Les mobilisations étaient animées par une coalition de syndicats, d’acteurs de l’économie informelle et de secteurs paysans, qui sont liés, sous diverses formes, aux structures locales.
Un exemple révélant la nature radicale des mobilisations a été la réception avec des huées d’Antauro Humala – frère de l’ancien président Ollanta Humala et représentant d’une version radicale du nationalisme péruvien basé sur les Andes – qui a été accusé par la foule de «reconnaître» Dina Boluarte comme présidente. Antauro Humala propose de fusiller les anciens présidents corrompus, y compris son frère, qu’il considère également comme un «traître», et se propose d’être l’expression d’un non-conformisme social fondé sur un ethno-nationalisme «anti-étranger» connu sous le nom d’«ethnocacerismo» (Stefanoni, 2005). D’autres, comme le maire élu de Lima, un homme d’affaires d’extrême droite qui prétend être amoureux de la Vierge Marie et qui a déclaré dans plusieurs interviews qu’il s’autoflagellait pour participer à la passion du Christ, cherchent à faire basculer la crise à droite.
Dans ce contexte, Dina Boluarte tente de trouver un équilibre afin de rester au pouvoir. Pour l’instant, elle a renvoyé au Congrès le «fardeau» de fixer une date pour des élections antérieures à l’échéance prévue. Elle a promis des primes aux agriculteurs, touchés par une sécheresse historique, et des augmentations pour les fonctionnaires. Alors qu’elle avait prêté serment jusqu’en 2026, elle a ensuite réduit son mandat à 2024; ce qui n’empêche pas la discussion sur la date des nouvelles élections de se poursuivre. La nouvelle présidente a limogé le président du Conseil des ministres une semaine après l’avoir nommé, alors que les allégations de répression violente des manifestations se multiplient. En conséquence, deux ministres ont démissionné. Bien qu’elle ait appelé à une trêve dès son entrée en fonction, il est peu probable qu’elle l’obtienne.
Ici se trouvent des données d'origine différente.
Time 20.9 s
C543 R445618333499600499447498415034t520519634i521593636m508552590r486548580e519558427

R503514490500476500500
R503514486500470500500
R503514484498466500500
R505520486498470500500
Guillermo Bermejo, député de Perú Democrático – un groupe dissident de Perú Libre – a menacé: «Si [Dina Boluarte] ne trouve pas l’asile politique, elle finira en prison.» Pour l’instant, la crise se poursuit et les risques de nouvelles tueries aussi. (Article publié sur le site de la Fondation Carolina, le 21 décembre 2022; traduction rédaction A l’Encontre)
Références
ADRIANZÉN, C. (2014): “Una obra para varios elencos. Apuntes sobre la estabilidad del neoliberalismo en el Perú”, Nueva Sociedad nº 254, noviembre-diciembre.
— (2020): “¿Quién ganó y quién perdió en las últimas elecciones peruanas?”, Nueva Sociedad, ed. digital, febrero.
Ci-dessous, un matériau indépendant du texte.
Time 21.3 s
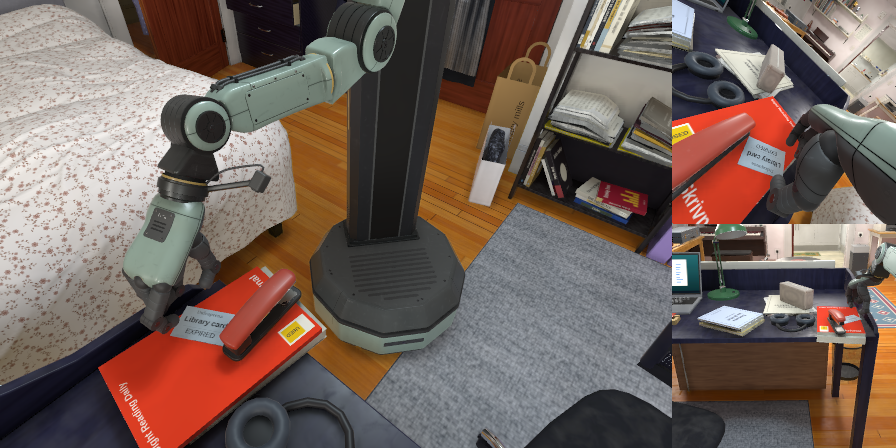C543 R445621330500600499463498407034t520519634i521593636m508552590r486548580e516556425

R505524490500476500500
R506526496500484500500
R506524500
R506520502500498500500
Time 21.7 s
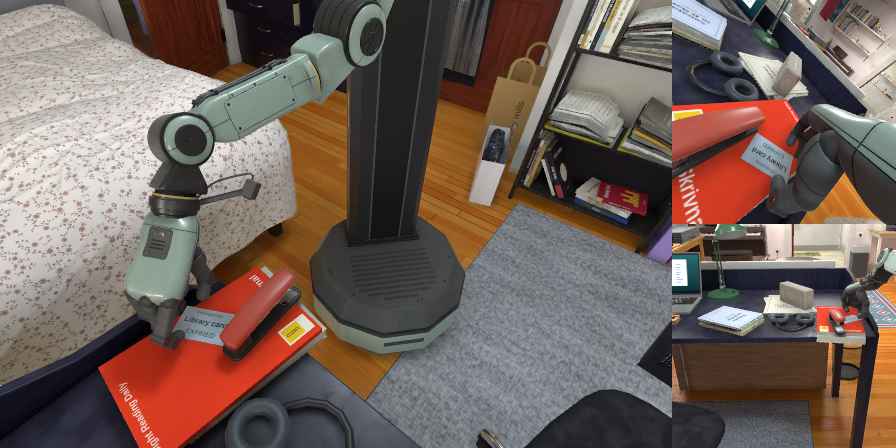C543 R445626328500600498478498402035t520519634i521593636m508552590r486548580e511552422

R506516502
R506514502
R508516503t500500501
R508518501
RPP (2018): “Los ‘vladivideos’ que marcaron el final del régimen de Alberto Fujimori”, RPP, 21 de marzo.
STEFANONI, P. (2005): “¿Qué son y que quieren los entonaceristas?, entrevista con Cecilia Méndez, El Viejo Topo, nº 205-206, abril.
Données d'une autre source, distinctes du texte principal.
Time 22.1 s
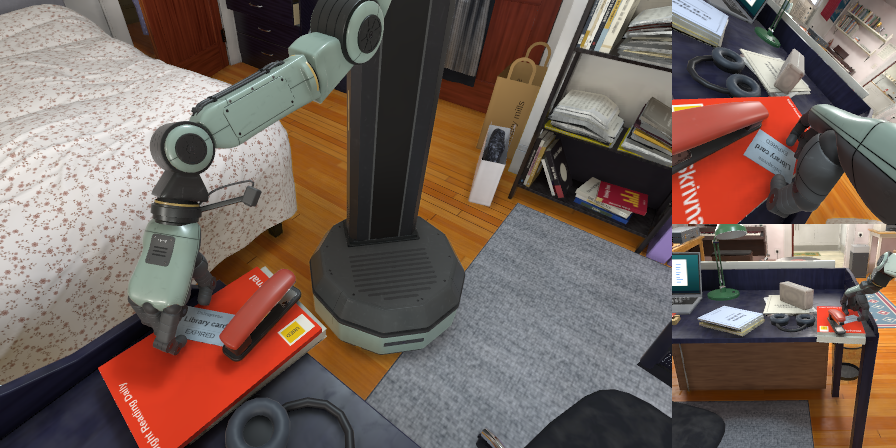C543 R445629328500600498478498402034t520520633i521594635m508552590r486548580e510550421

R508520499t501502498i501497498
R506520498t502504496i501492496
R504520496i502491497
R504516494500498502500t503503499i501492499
— (2022): “De Pedro Castillo a Dina Boluarte o la crisis interminable de Perú”, entrevista a Marisa Glave, Nueva Sociedad, ed. digital, diciembre.
STARN, O. (1991): Reflexiones sobre rondas campesinas, protesta rural y nuevos movimientos sociales, Lima, IEP.
TURKEWITZ, J. (2022): “Una pausa en las protestas de Perú para honrar a los muertos”, The New York Times, 19 de diciembre.
VERGARA, A. (2012): “Alternancia sin alternativa: ¿Un año de Humala o veinte años de un sistema?”, Argumentos, julio.